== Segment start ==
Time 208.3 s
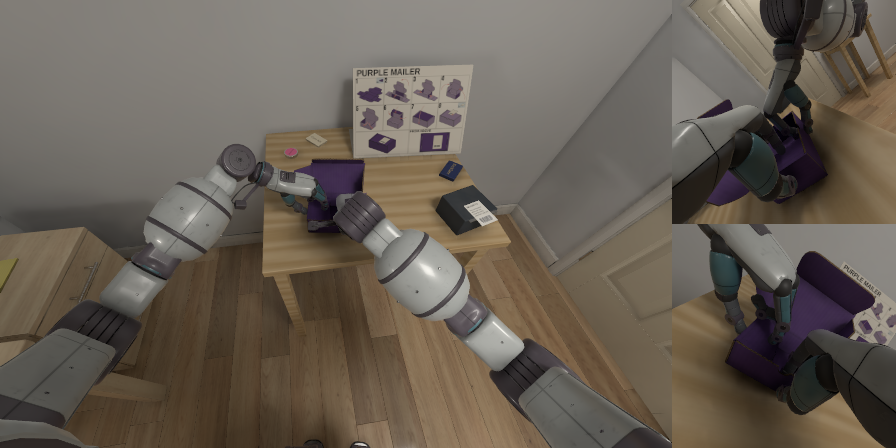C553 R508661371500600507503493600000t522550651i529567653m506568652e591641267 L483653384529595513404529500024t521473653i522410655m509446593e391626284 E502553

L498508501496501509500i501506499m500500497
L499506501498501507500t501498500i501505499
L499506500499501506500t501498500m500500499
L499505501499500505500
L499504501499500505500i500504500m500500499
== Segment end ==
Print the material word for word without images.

Time 208.3 s
C553 R508661371500600507503493600000t522550651i529567653m506568652e591641267 L483653384529595513404529500024t521473653i522410655m509446593e391626284 E502553

L498508501496501509500i501506499m500500497
L499506501498501507500t501498500i501505499
L499506500499501506500t501498500m500500499
L499505501499500505500
L499504501499500505500i500504500m500500499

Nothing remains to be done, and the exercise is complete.